Appellant did not dispute her sons’ need for a structured home.  When asked, “What kind of environment do you think the boys need?”, she answered, “They need a stable environment, calm environment.”  She answered “No” when asked, “Are you in that kind of environment right now?” and “Yes” when asked, “Is it fair to say you would prefer [your sons] to remain in placement until your housing situation is stable?” The findings that appellant’s sons need a stable environment and that appellant’s felony record, chemical-dependency issues, and lack of employment, combined with the special needs of her sons, will make finding suitable housing unlikely in the foreseeable future are well supported.

            Appellant claims that she lacks suitable housing because she was not permitted to move with her sons to Oakwood Residence, a facility for housing mentally ill mothers and their children; she also contends that the failure to admit her to Oakwood shows that the county did not make reasonable efforts to reunite her family. See Minn. Stat. § 260C.301, subd. 1(b)(5) (2004) (providing that parental rights may be terminated if reasonable efforts, as directed by court, have failed to correct conditions leading to out-of-home placement).  Families at Oakwood have their own bedrooms but share common living spaces.  The child-protection worker felt that appellant’s sons’ special needs could not be met at Oakwood and that their aggressive and sexual behaviors could make them a danger to other children.  Moreover, appellant herself testified that “with [R.’s] touching other kids and some of his special needs it’s probably not a good place.”  Appellant’s argument on appeal that she and her sons should have been placed at Oakwood is inconsistent with her own testimony.

            Finally, appellant claims that the guardian ad litem’s testimony that appellant’s parental rights should be terminated was not supported by the evidence. “Considerable deference is due to the district court’s decision because a district court is in a superior position to assess the credibility of witnesses.”  In re Welfare of L.A.F., 554 N.W.2d 393, 396 (Minn. 1996).

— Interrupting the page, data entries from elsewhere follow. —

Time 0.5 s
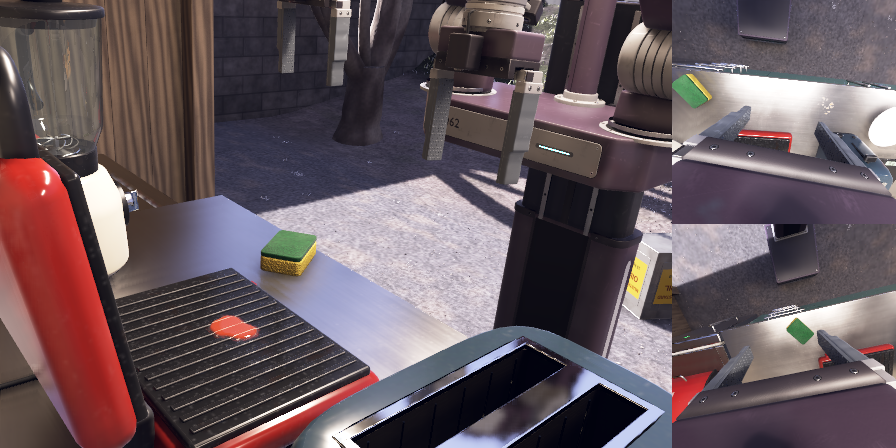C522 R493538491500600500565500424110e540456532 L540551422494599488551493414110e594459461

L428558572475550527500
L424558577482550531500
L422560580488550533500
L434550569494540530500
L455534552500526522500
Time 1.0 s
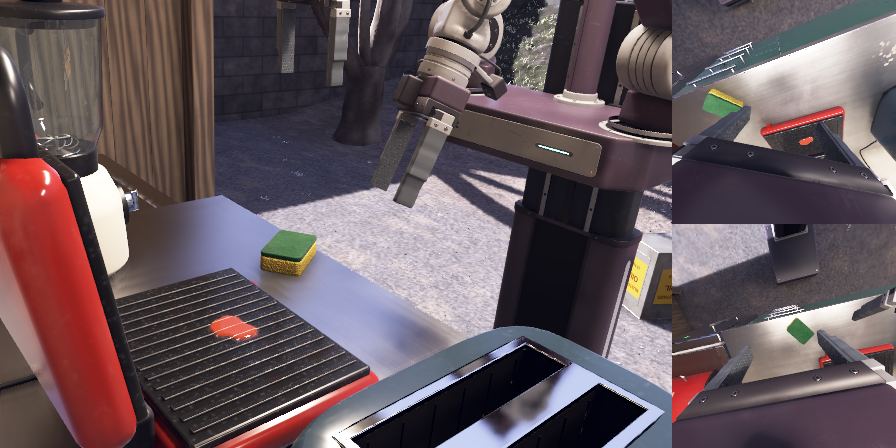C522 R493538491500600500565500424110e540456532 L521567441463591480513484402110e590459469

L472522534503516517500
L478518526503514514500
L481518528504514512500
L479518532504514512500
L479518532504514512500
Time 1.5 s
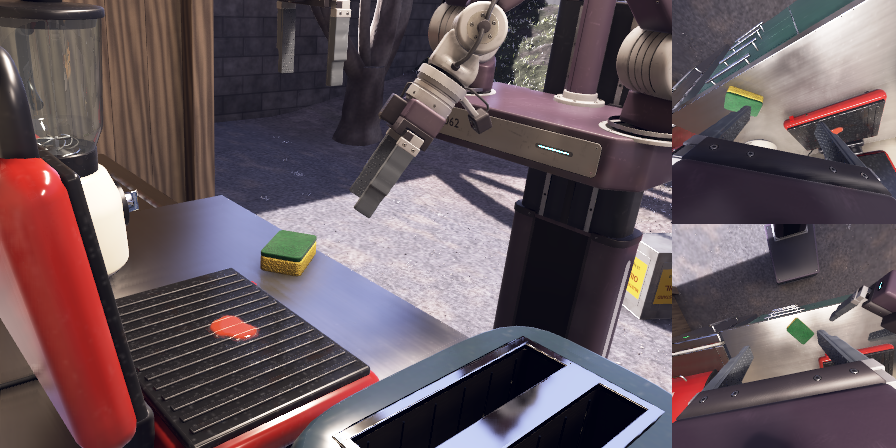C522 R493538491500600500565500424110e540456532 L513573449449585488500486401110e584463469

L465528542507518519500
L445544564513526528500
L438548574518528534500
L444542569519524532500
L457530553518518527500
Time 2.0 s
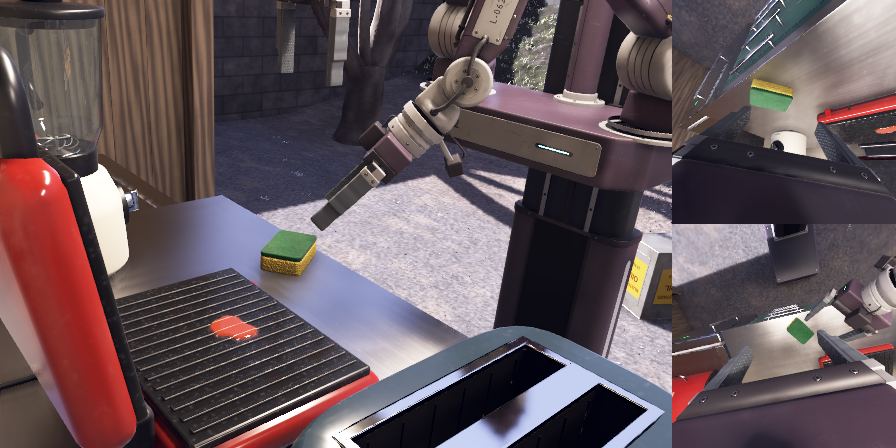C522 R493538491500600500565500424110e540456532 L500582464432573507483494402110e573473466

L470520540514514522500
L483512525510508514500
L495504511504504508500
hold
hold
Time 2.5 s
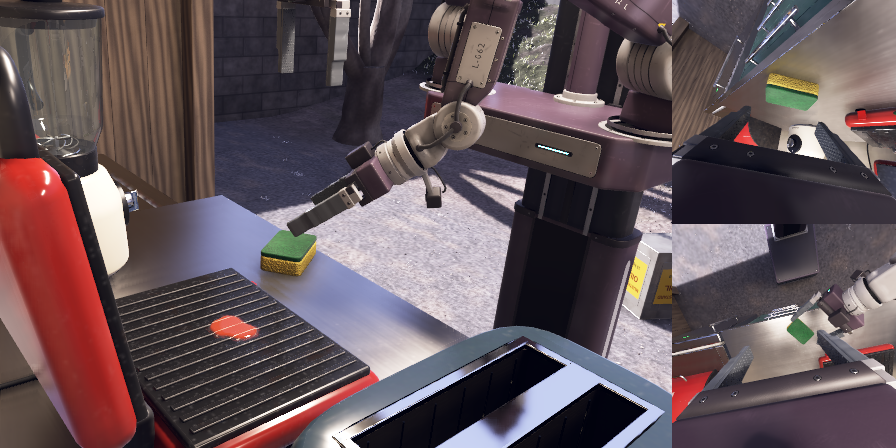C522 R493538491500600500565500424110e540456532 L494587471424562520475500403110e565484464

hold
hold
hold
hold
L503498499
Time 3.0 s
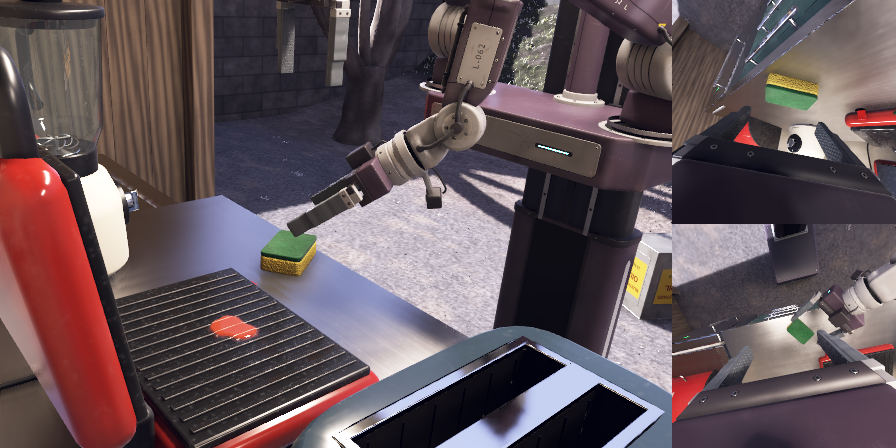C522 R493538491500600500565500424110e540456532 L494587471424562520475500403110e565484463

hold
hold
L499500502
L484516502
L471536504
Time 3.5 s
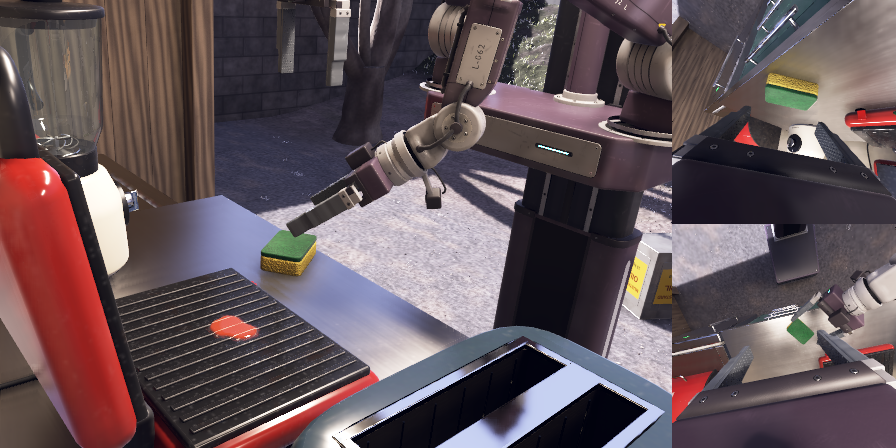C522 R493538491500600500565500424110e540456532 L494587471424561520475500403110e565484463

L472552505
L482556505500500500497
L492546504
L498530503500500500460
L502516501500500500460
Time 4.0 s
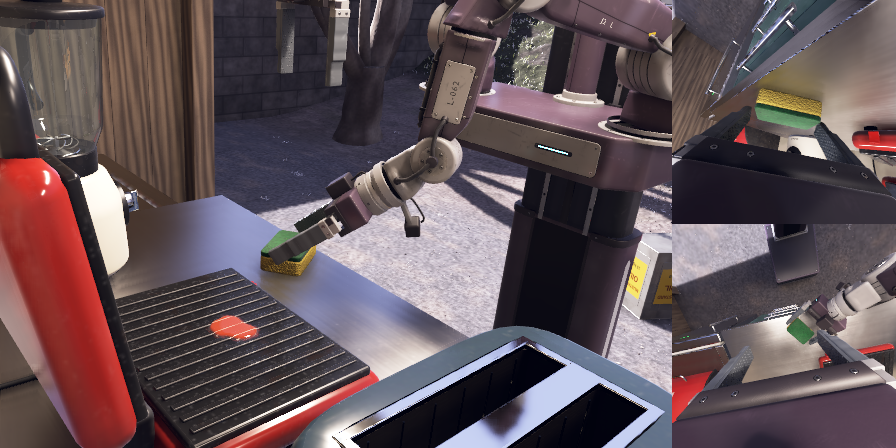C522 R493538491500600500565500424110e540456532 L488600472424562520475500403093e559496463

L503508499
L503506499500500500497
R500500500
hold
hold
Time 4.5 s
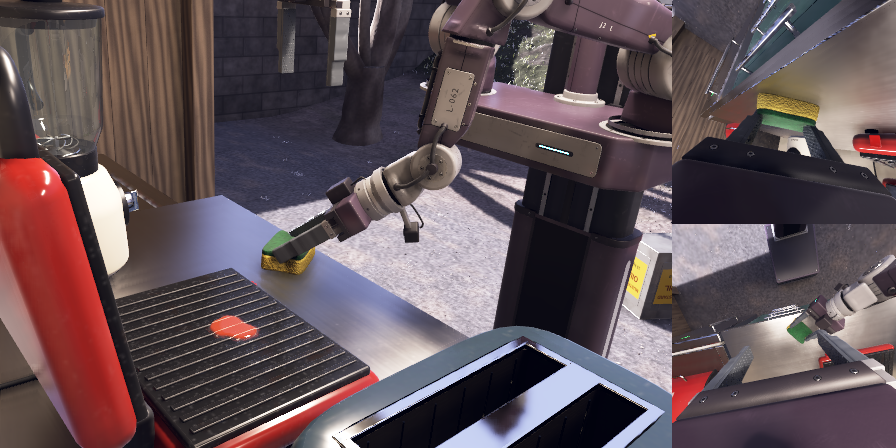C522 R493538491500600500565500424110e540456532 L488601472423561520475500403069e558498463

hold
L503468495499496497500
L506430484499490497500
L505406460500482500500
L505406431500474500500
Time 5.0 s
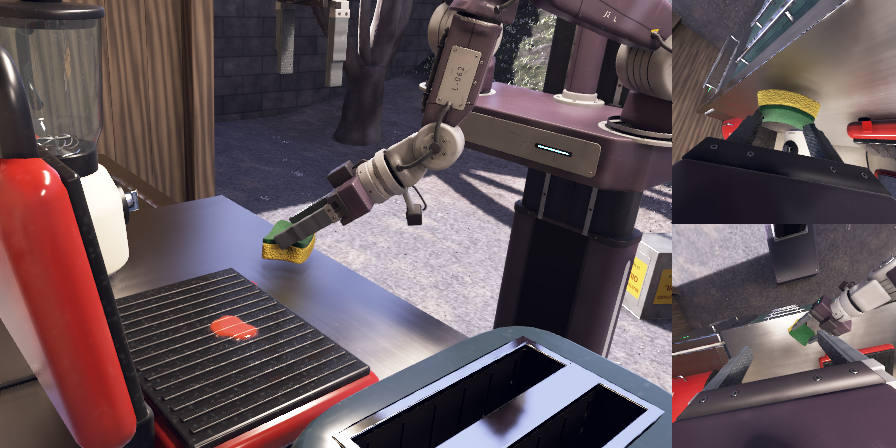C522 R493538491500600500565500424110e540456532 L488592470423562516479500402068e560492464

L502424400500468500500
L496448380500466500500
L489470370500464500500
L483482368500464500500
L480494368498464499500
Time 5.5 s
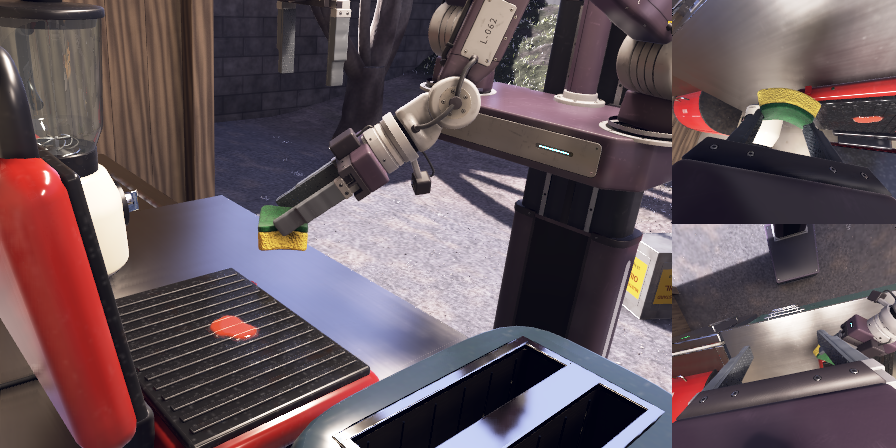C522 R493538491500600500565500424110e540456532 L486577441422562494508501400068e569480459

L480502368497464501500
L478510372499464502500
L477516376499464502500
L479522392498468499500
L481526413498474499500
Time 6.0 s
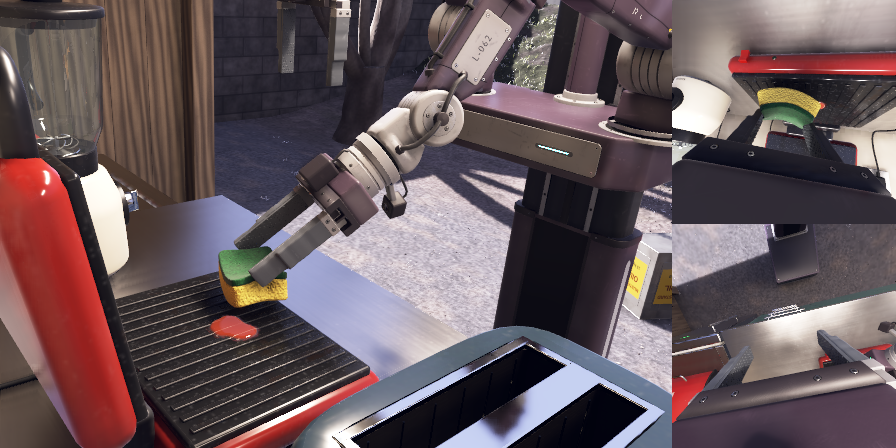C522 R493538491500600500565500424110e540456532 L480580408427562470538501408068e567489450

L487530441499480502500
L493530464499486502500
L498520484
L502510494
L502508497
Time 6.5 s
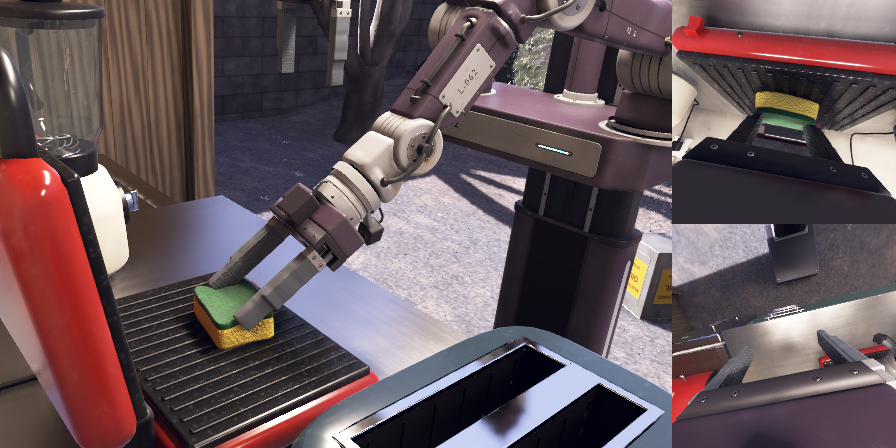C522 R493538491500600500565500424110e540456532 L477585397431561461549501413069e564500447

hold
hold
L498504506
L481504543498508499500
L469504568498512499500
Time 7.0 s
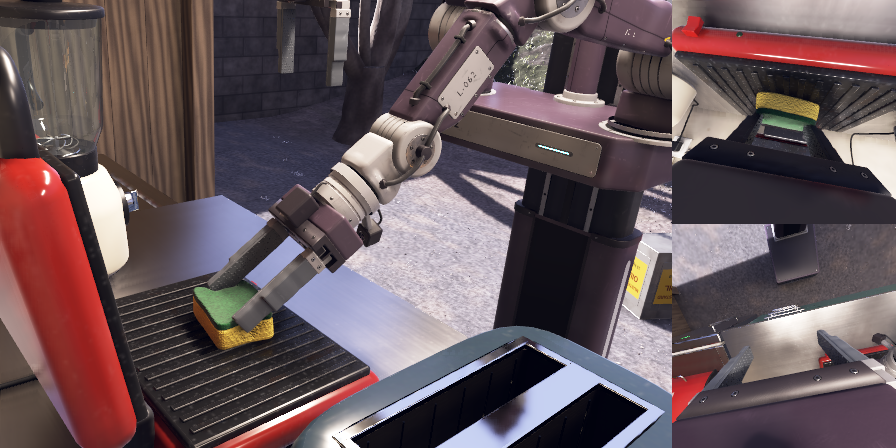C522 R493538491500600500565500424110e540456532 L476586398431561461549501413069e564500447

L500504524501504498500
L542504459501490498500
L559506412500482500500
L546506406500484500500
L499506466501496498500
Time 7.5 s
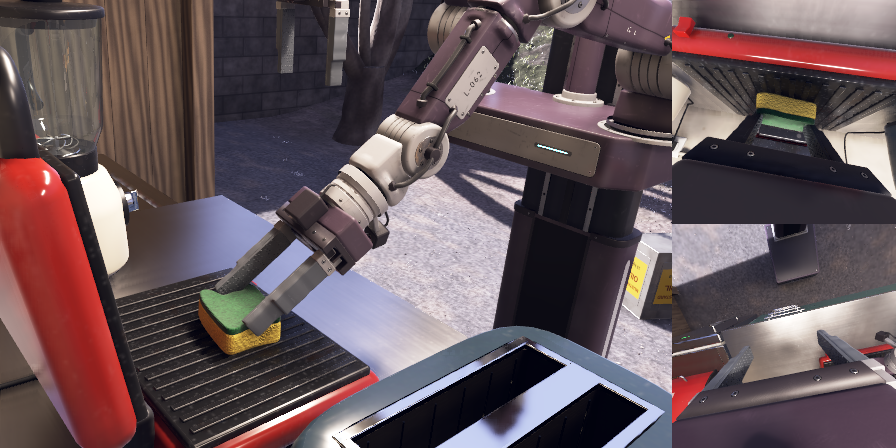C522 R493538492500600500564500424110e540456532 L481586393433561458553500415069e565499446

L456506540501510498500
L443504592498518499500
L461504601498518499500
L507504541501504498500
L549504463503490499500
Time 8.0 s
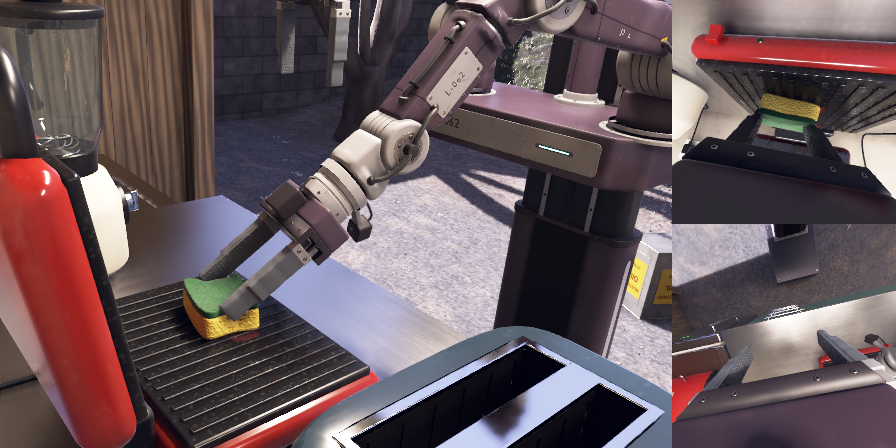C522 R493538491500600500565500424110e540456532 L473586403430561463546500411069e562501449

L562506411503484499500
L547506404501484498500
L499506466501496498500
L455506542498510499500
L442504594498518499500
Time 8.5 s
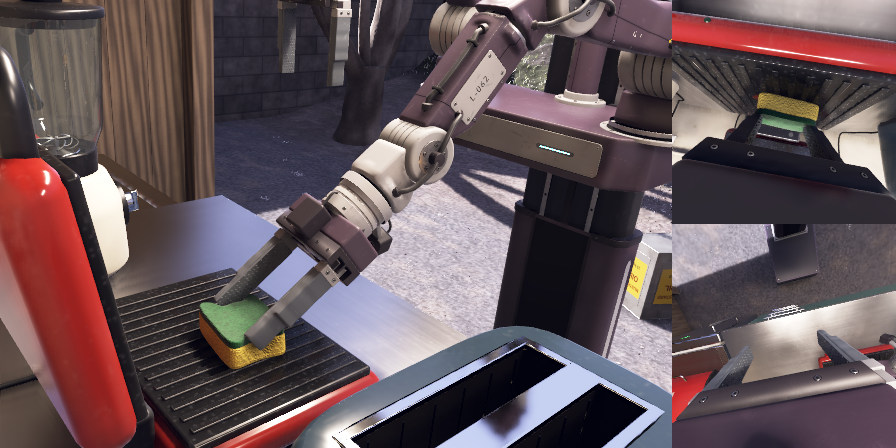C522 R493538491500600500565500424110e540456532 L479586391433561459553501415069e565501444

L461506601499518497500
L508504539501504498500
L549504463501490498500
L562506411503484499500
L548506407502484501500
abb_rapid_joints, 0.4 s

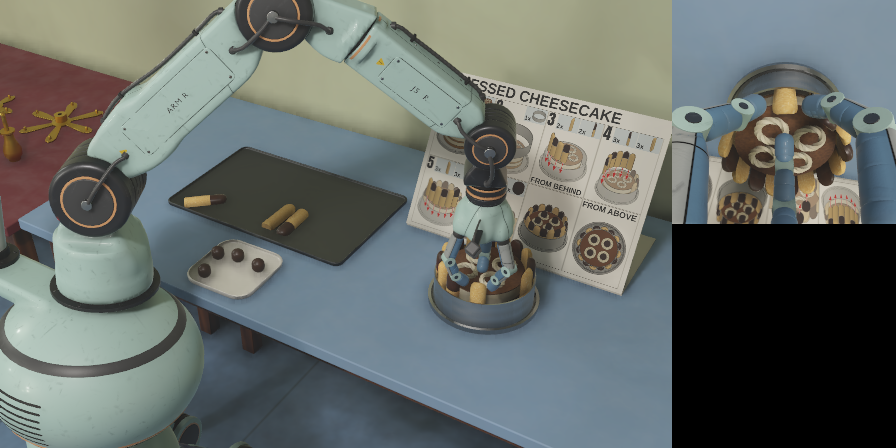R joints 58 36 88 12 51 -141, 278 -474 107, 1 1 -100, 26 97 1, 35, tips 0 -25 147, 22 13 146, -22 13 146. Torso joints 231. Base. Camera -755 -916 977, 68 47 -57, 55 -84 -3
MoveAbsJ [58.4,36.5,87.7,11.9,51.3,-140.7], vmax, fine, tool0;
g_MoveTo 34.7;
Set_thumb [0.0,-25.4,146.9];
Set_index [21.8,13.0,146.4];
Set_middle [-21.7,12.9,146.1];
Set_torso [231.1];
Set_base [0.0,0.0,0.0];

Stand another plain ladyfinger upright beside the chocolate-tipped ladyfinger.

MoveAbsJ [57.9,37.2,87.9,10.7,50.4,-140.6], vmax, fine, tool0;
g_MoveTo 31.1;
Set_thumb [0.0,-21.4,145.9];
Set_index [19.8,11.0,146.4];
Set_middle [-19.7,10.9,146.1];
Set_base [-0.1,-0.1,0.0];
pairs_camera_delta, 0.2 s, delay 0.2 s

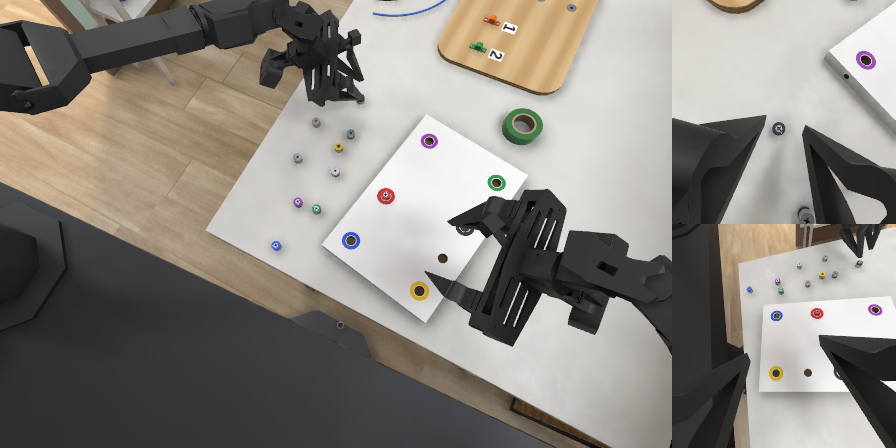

The guardian ad litem testified that appellant’s “history of documented mental illness has made her unavailable much of the time in these boys’ lives and has made it difficult or impossible for her, therefore, to respond to their needs.” Appellant testified that, during the boys’ lives, she was imprisoned both in Minnesota and Arkansas, used marijuana daily even though she was on parole and knew it could affect her ability to raise her sons, left the boys with a man whom she knew was unable to care for them properly, and was unsuccessful at treating her own mental illnesses.  The guardian ad litem relied on the report of the parenting assessor, who concluded that

due to the challenging special needs of both [R.] and [J.], these children will require caregiving well above and beyond the typical qualities needed in parents.  [Appellant] is facing her own struggles now as she copes with her mood, chemical use and general life skills of finding housing and employment.  It is not likely that [appellant] can manage to care for her sons at the present time.


The district court’s findings that it is in J.’s and R.’s best interests for appellant’s parental rights to be terminated are supported by the evidence and are not clearly erroneous.